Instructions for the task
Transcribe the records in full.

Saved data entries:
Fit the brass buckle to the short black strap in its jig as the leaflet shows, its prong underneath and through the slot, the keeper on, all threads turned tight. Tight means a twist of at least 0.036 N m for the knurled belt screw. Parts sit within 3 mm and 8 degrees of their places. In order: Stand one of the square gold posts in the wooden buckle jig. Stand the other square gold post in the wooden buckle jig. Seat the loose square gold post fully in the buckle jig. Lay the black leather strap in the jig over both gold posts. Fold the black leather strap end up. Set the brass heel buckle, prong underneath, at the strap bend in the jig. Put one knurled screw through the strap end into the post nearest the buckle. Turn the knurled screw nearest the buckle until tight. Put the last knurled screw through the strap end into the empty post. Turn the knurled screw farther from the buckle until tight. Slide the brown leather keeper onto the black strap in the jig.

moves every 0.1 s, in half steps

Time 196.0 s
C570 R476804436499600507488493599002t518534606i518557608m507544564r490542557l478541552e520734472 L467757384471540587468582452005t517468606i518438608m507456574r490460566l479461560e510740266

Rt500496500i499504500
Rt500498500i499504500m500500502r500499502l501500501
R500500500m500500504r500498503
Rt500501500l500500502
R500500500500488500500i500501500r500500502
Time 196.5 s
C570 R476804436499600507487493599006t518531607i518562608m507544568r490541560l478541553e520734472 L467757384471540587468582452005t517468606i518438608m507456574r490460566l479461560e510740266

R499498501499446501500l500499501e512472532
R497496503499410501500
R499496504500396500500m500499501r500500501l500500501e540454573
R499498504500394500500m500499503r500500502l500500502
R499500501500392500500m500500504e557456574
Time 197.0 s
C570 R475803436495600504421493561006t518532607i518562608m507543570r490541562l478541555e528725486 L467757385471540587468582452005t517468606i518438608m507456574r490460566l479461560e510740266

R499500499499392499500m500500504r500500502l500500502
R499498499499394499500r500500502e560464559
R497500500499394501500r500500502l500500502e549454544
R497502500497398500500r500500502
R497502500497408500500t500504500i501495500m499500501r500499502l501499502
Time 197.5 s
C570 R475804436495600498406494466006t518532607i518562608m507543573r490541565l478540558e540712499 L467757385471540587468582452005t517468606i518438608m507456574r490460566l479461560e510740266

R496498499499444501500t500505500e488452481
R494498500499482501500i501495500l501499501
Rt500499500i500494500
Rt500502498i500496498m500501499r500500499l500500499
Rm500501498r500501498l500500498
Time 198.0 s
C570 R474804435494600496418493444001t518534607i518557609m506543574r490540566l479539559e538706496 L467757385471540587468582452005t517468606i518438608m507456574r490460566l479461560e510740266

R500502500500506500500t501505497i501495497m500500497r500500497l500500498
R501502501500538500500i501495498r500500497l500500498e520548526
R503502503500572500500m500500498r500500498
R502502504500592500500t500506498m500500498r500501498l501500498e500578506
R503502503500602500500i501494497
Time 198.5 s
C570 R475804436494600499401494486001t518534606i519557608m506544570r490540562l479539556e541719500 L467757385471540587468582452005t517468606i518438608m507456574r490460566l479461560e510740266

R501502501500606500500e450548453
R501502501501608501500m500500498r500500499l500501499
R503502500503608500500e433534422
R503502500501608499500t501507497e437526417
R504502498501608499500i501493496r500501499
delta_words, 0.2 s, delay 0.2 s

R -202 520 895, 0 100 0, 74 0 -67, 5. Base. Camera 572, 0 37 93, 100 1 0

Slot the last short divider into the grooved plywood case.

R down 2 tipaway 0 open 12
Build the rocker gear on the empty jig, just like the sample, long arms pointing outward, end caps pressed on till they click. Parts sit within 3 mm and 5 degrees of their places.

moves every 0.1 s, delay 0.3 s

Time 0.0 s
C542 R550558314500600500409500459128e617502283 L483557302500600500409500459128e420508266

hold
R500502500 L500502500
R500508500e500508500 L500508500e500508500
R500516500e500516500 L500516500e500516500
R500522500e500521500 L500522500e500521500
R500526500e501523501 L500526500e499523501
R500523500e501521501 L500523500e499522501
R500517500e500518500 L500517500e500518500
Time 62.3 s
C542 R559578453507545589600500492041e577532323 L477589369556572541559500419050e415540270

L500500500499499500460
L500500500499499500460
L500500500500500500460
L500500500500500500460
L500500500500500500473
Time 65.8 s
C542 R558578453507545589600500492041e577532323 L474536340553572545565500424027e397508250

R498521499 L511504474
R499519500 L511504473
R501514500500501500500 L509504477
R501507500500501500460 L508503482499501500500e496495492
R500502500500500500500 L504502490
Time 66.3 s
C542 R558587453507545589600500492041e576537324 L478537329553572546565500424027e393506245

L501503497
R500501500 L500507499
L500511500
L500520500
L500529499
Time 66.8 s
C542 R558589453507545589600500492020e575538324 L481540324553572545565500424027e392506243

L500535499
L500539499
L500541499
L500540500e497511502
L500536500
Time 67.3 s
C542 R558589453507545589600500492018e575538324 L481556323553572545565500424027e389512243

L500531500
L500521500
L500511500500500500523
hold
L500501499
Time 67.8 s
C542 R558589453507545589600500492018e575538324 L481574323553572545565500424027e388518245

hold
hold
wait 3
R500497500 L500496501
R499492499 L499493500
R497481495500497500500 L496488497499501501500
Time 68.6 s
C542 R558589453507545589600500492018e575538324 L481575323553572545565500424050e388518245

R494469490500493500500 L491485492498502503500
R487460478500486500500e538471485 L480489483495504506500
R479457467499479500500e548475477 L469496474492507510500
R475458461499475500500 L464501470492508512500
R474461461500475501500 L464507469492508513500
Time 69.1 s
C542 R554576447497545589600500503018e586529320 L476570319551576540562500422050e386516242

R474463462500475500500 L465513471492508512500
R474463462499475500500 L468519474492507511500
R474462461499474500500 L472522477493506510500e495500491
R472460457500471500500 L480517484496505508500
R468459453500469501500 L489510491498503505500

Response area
Fit the brass buckle to the short black strap in its jig as the leaflet shows, its prong underneath and through the slot, the keeper on, all threads turned tight. Tight means a twist of at least 0.036 N m for the knurled belt screw. Parts sit within 3 mm and 8 degrees of their places. In order: Stand one of the square gold posts in the wooden buckle jig. Stand the other square gold post in the wooden buckle jig. Seat the loose square gold post fully in the buckle jig. Lay the black leather strap in the jig over both gold posts. Fold the black leather strap end up. Set the brass heel buckle, prong underneath, at the strap bend in the jig. Put one knurled screw through the strap end into the post nearest the buckle. Turn the knurled screw nearest the buckle until tight. Put the last knurled screw through the strap end into the empty post. Turn the knurled screw farther from the buckle until tight. Slide the brown leather keeper onto the black strap in the jig.

moves every 0.1 s, in half steps

Time 196.0 s
C570 R476804436499600507488493599002t518534606i518557608m507544564r490542557l478541552e520734472 L467757384471540587468582452005t517468606i518438608m507456574r490460566l479461560e510740266

Rt500496500i499504500
Rt500498500i499504500m500500502r500499502l501500501
R500500500m500500504r500498503
Rt500501500l500500502
R500500500500488500500i500501500r500500502
Time 196.5 s
C570 R476804436499600507487493599006t518531607i518562608m507544568r490541560l478541553e520734472 L467757384471540587468582452005t517468606i518438608m507456574r490460566l479461560e510740266

R499498501499446501500l500499501e512472532
R497496503499410501500
R499496504500396500500m500499501r500500501l500500501e540454573
R499498504500394500500m500499503r500500502l500500502
R499500501500392500500m500500504e557456574
Time 197.0 s
C570 R475803436495600504421493561006t518532607i518562608m507543570r490541562l478541555e528725486 L467757385471540587468582452005t517468606i518438608m507456574r490460566l479461560e510740266

R499500499499392499500m500500504r500500502l500500502
R499498499499394499500r500500502e560464559
R497500500499394501500r500500502l500500502e549454544
R497502500497398500500r500500502
R497502500497408500500t500504500i501495500m499500501r500499502l501499502
Time 197.5 s
C570 R475804436495600498406494466006t518532607i518562608m507543573r490541565l478540558e540712499 L467757385471540587468582452005t517468606i518438608m507456574r490460566l479461560e510740266

R496498499499444501500t500505500e488452481
R494498500499482501500i501495500l501499501
Rt500499500i500494500
Rt500502498i500496498m500501499r500500499l500500499
Rm500501498r500501498l500500498
Time 198.0 s
C570 R474804435494600496418493444001t518534607i518557609m506543574r490540566l479539559e538706496 L467757385471540587468582452005t517468606i518438608m507456574r490460566l479461560e510740266

R500502500500506500500t501505497i501495497m500500497r500500497l500500498
R501502501500538500500i501495498r500500497l500500498e520548526
R503502503500572500500m500500498r500500498
R502502504500592500500t500506498m500500498r500501498l501500498e500578506
R503502503500602500500i501494497
Time 198.5 s
C570 R475804436494600499401494486001t518534606i519557608m506544570r490540562l479539556e541719500 L467757385471540587468582452005t517468606i518438608m507456574r490460566l479461560e510740266

R501502501500606500500e450548453
R501502501501608501500m500500498r500500499l500501499
R503502500503608500500e433534422
R503502500501608499500t501507497e437526417
R504502498501608499500i501493496r500501499
delta_words, 0.2 s, delay 0.2 s

R -202 520 895, 0 100 0, 74 0 -67, 5. Base. Camera 572, 0 37 93, 100 1 0

Slot the last short divider into the grooved plywood case.

R down 2 tipaway 0 open 12
Build the rocker gear on the empty jig, just like the sample, long arms pointing outward, end caps pressed on till they click. Parts sit within 3 mm and 5 degrees of their places.

moves every 0.1 s, delay 0.3 s

Time 0.0 s
C542 R550558314500600500409500459128e617502283 L483557302500600500409500459128e420508266

hold
R500502500 L500502500
R500508500e500508500 L500508500e500508500
R500516500e500516500 L500516500e500516500
R500522500e500521500 L500522500e500521500
R500526500e501523501 L500526500e499523501
R500523500e501521501 L500523500e499522501
R500517500e500518500 L500517500e500518500
Time 62.3 s
C542 R559578453507545589600500492041e577532323 L477589369556572541559500419050e415540270

L500500500499499500460
L500500500499499500460
L500500500500500500460
L500500500500500500460
L500500500500500500473
Time 65.8 s
C542 R558578453507545589600500492041e577532323 L474536340553572545565500424027e397508250

R498521499 L511504474
R499519500 L511504473
R501514500500501500500 L509504477
R501507500500501500460 L508503482499501500500e496495492
R500502500500500500500 L504502490
Time 66.3 s
C542 R558587453507545589600500492041e576537324 L478537329553572546565500424027e393506245

L501503497
R500501500 L500507499
L500511500
L500520500
L500529499
Time 66.8 s
C542 R558589453507545589600500492020e575538324 L481540324553572545565500424027e392506243

L500535499
L500539499
L500541499
L500540500e497511502
L500536500
Time 67.3 s
C542 R558589453507545589600500492018e575538324 L481556323553572545565500424027e389512243

L500531500
L500521500
L500511500500500500523
hold
L500501499
Time 67.8 s
C542 R558589453507545589600500492018e575538324 L481574323553572545565500424027e388518245

hold
hold
wait 3
R500497500 L500496501
R499492499 L499493500
R497481495500497500500 L496488497499501501500
Time 68.6 s
C542 R558589453507545589600500492018e575538324 L481575323553572545565500424050e388518245

R494469490500493500500 L491485492498502503500
R487460478500486500500e538471485 L480489483495504506500
R479457467499479500500e548475477 L469496474492507510500
R475458461499475500500 L464501470492508512500
R474461461500475501500 L464507469492508513500
Time 69.1 s
C542 R554576447497545589600500503018e586529320 L476570319551576540562500422050e386516242

R474463462500475500500 L465513471492508512500
R474463462499475500500 L468519474492507511500
R474462461499474500500 L472522477493506510500e495500491
R472460457500471500500 L480517484496505508500
R468459453500469501500 L489510491498503505500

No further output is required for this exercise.